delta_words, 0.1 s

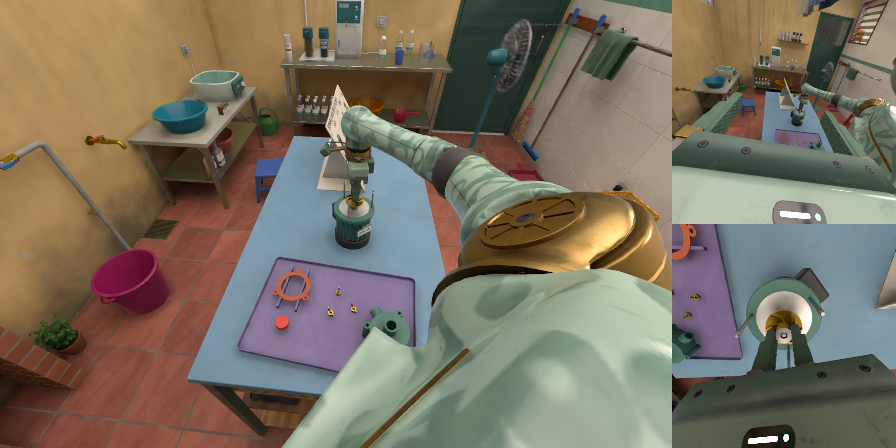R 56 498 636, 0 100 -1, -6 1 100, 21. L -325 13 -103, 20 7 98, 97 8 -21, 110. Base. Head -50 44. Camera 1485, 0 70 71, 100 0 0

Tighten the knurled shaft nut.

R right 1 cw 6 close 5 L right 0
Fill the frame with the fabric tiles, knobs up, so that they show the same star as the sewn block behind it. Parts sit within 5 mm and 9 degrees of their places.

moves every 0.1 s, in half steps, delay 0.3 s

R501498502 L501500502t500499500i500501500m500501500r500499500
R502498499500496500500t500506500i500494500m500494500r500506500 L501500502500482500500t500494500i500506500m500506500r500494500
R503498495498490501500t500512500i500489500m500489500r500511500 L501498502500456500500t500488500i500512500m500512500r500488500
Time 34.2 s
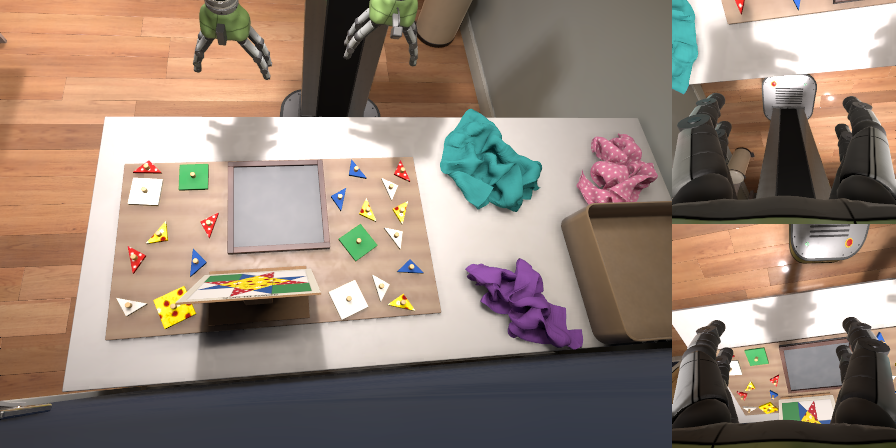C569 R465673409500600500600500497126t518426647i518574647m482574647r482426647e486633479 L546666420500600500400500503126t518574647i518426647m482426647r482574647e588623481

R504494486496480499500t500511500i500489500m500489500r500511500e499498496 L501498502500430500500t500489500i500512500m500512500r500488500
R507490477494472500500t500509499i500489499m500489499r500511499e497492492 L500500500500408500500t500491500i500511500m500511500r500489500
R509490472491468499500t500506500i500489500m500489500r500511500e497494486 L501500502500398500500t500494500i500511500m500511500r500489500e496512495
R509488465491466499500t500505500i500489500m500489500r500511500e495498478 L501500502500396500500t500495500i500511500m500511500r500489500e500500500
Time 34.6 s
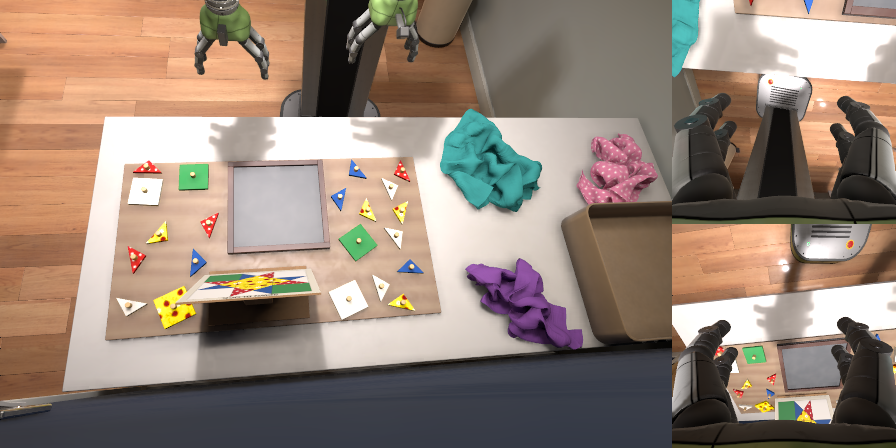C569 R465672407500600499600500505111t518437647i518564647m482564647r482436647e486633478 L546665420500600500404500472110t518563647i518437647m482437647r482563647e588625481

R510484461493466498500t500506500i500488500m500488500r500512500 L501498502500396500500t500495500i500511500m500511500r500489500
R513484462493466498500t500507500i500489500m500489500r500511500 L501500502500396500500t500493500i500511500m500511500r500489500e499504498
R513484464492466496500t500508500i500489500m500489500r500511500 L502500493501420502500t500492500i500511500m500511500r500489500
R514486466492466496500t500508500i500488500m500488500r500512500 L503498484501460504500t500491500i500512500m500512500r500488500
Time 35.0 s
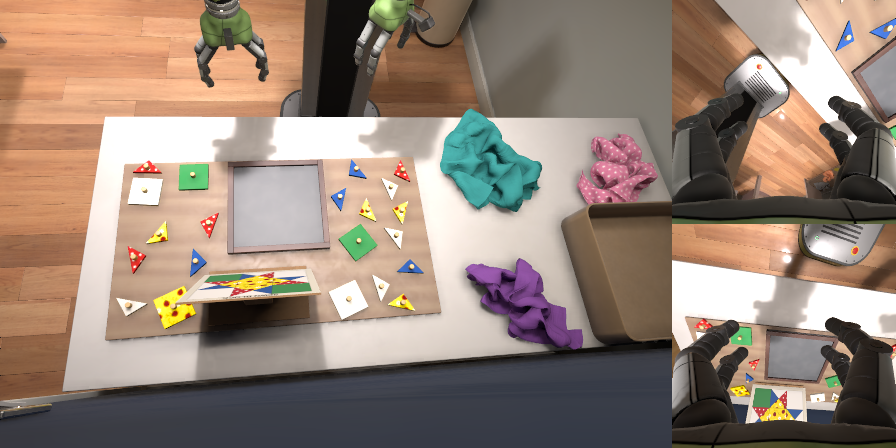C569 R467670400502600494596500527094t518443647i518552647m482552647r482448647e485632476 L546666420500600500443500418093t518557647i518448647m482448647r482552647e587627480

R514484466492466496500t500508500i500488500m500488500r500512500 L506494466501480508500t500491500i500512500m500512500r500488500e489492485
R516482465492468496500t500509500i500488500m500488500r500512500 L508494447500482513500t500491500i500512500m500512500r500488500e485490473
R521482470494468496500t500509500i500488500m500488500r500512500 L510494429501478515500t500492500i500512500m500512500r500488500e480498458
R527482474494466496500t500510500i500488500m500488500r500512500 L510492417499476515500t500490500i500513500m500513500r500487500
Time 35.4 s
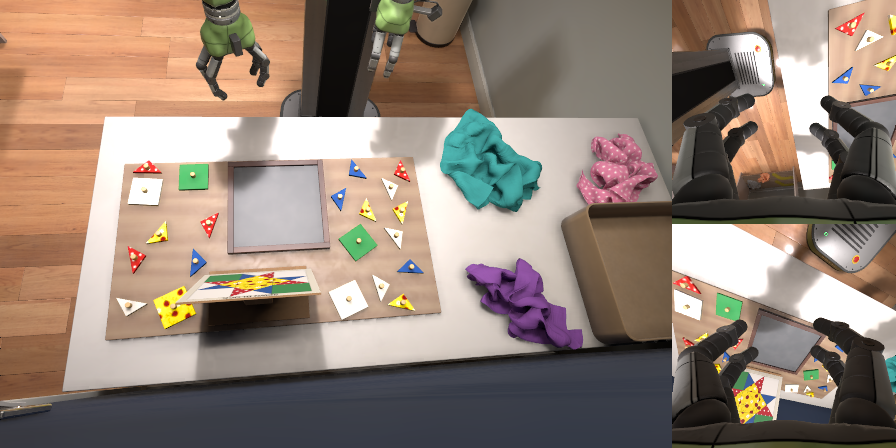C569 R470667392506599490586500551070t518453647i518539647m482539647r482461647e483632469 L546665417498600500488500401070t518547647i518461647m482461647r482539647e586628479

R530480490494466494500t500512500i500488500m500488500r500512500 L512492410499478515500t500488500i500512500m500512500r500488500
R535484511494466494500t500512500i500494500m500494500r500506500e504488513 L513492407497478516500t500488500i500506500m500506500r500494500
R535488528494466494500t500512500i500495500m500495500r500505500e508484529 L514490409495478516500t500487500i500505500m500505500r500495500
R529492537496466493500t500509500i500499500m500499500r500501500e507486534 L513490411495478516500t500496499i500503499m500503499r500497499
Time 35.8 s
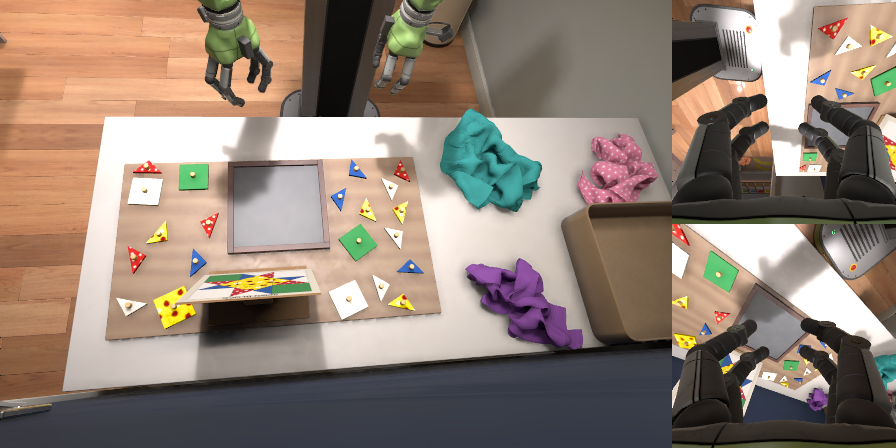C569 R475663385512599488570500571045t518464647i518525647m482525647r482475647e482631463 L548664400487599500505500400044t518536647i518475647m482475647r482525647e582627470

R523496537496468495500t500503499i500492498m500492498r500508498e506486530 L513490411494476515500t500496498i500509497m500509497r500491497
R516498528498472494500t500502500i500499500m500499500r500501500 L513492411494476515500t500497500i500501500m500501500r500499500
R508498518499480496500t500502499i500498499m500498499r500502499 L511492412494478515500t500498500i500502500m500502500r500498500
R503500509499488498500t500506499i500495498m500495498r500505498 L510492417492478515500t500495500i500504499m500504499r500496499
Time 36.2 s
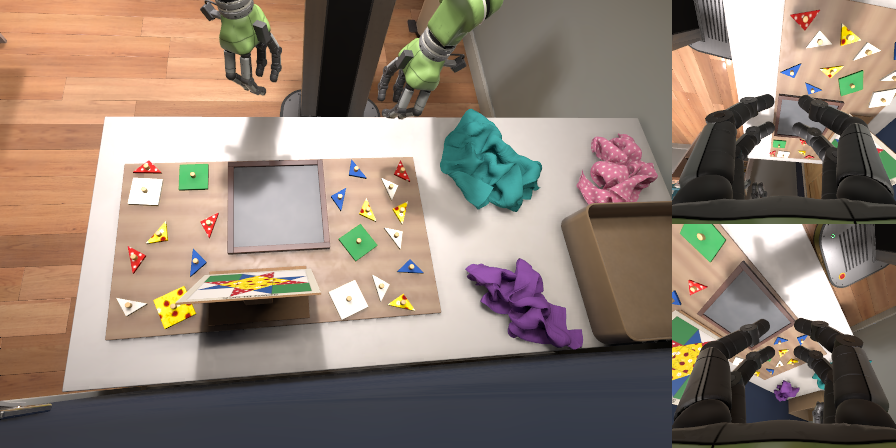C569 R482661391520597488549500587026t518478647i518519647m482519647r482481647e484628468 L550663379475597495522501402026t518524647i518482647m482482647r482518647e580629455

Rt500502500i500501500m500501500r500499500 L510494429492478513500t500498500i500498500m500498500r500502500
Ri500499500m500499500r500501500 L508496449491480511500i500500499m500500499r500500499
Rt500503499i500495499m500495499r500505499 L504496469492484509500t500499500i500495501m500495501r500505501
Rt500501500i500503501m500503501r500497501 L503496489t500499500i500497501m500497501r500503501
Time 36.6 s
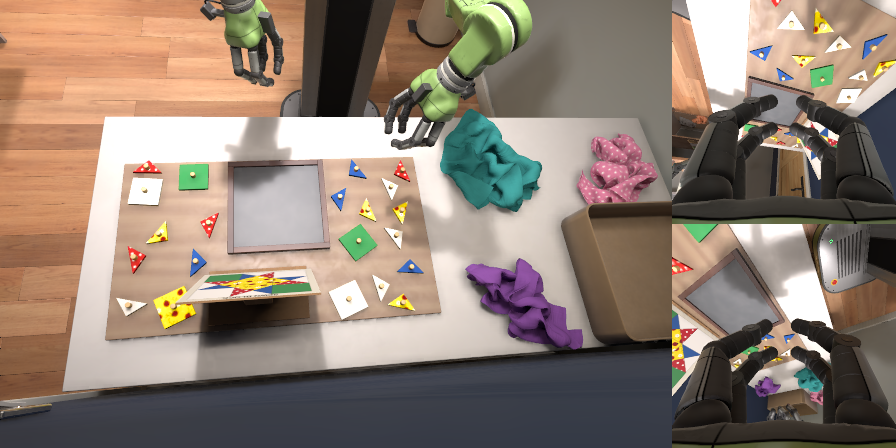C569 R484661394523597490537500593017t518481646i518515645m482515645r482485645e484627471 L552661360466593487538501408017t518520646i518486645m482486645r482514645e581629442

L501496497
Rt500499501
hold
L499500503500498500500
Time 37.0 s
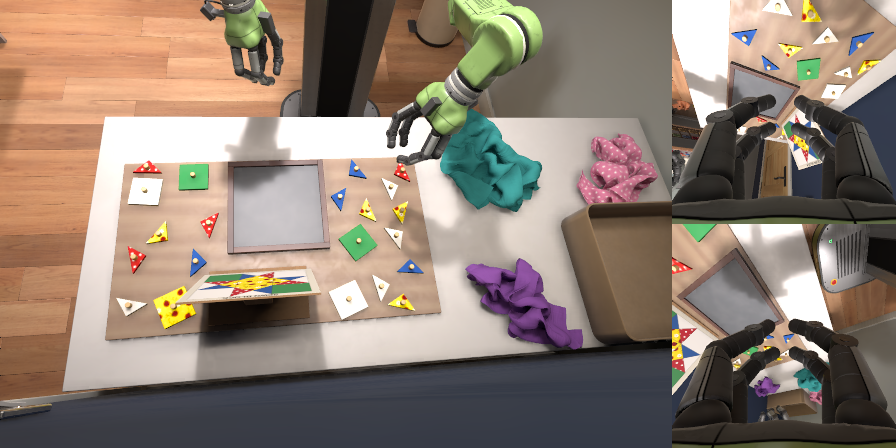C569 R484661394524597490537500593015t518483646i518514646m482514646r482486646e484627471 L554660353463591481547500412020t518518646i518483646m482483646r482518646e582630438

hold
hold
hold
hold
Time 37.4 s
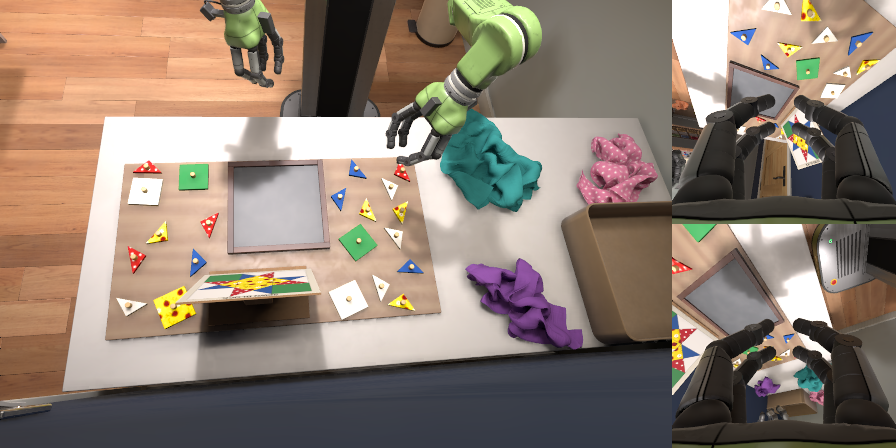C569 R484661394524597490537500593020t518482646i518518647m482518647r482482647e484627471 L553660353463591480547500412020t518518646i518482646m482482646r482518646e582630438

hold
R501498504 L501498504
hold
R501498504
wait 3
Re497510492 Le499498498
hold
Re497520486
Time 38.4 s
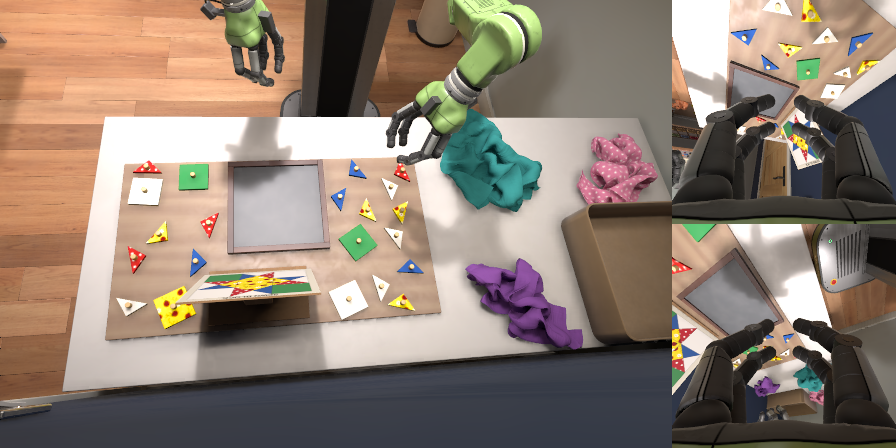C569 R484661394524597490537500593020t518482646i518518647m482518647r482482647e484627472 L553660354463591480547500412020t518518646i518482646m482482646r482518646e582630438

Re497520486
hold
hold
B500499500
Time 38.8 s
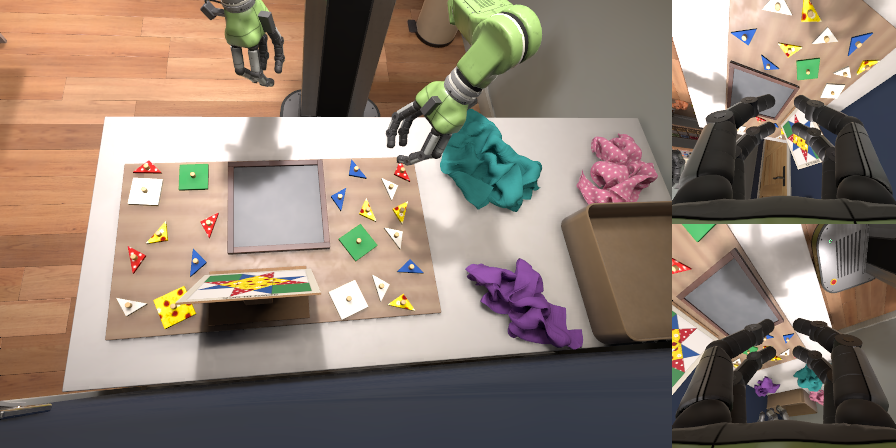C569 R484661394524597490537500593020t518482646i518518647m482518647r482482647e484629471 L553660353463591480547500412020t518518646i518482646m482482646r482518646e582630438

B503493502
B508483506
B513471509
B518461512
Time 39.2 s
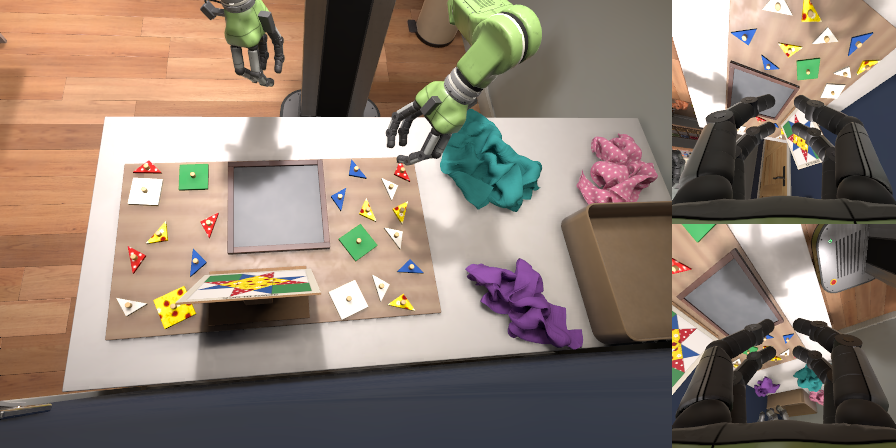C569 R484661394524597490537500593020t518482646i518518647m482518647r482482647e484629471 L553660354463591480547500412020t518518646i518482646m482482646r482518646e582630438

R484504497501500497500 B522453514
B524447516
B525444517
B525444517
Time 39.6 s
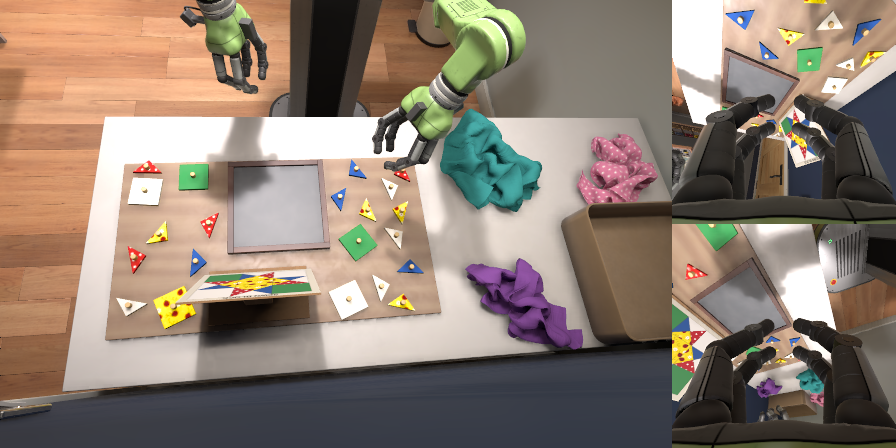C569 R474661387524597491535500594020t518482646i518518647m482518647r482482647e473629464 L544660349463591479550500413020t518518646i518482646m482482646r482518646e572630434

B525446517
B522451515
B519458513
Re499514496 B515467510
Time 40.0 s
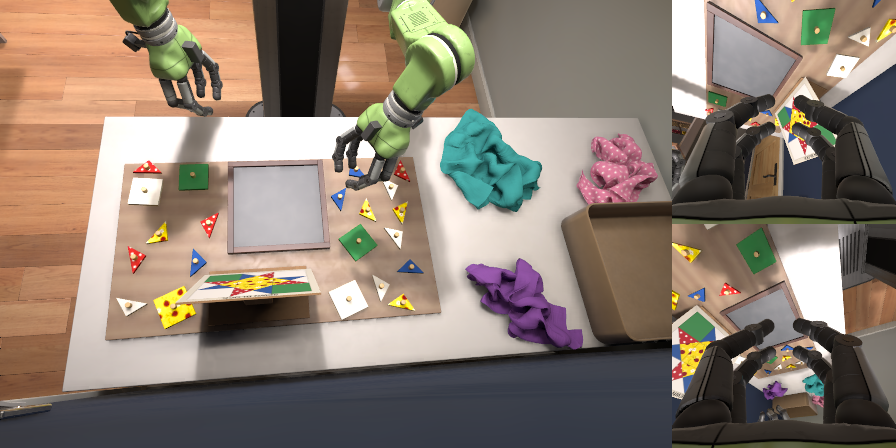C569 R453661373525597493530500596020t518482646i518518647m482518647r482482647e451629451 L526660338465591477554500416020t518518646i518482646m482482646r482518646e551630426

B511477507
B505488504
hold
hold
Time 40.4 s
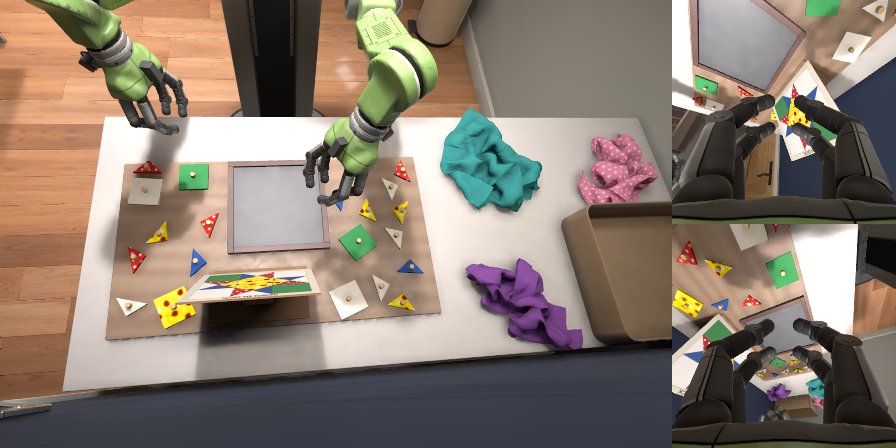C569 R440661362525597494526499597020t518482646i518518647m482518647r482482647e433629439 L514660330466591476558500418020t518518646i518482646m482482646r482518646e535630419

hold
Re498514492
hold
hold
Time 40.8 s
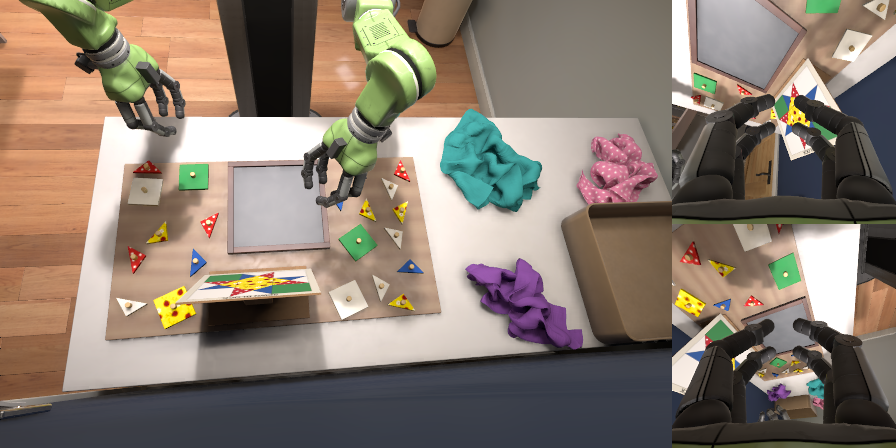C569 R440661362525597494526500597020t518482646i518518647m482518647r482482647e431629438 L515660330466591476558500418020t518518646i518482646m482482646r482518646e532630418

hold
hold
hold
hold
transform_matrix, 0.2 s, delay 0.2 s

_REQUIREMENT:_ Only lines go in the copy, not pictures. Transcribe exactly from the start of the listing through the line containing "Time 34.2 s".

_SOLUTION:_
delta_words, 0.1 s

R 56 498 636, 0 100 -1, -6 1 100, 21. L -325 13 -103, 20 7 98, 97 8 -21, 110. Base. Head -50 44. Camera 1485, 0 70 71, 100 0 0

Tighten the knurled shaft nut.

R right 1 cw 6 close 5 L right 0
Fill the frame with the fabric tiles, knobs up, so that they show the same star as the sewn block behind it. Parts sit within 5 mm and 9 degrees of their places.

moves every 0.1 s, in half steps, delay 0.3 s

R501498502 L501500502t500499500i500501500m500501500r500499500
R502498499500496500500t500506500i500494500m500494500r500506500 L501500502500482500500t500494500i500506500m500506500r500494500
R503498495498490501500t500512500i500489500m500489500r500511500 L501498502500456500500t500488500i500512500m500512500r500488500
Time 34.2 s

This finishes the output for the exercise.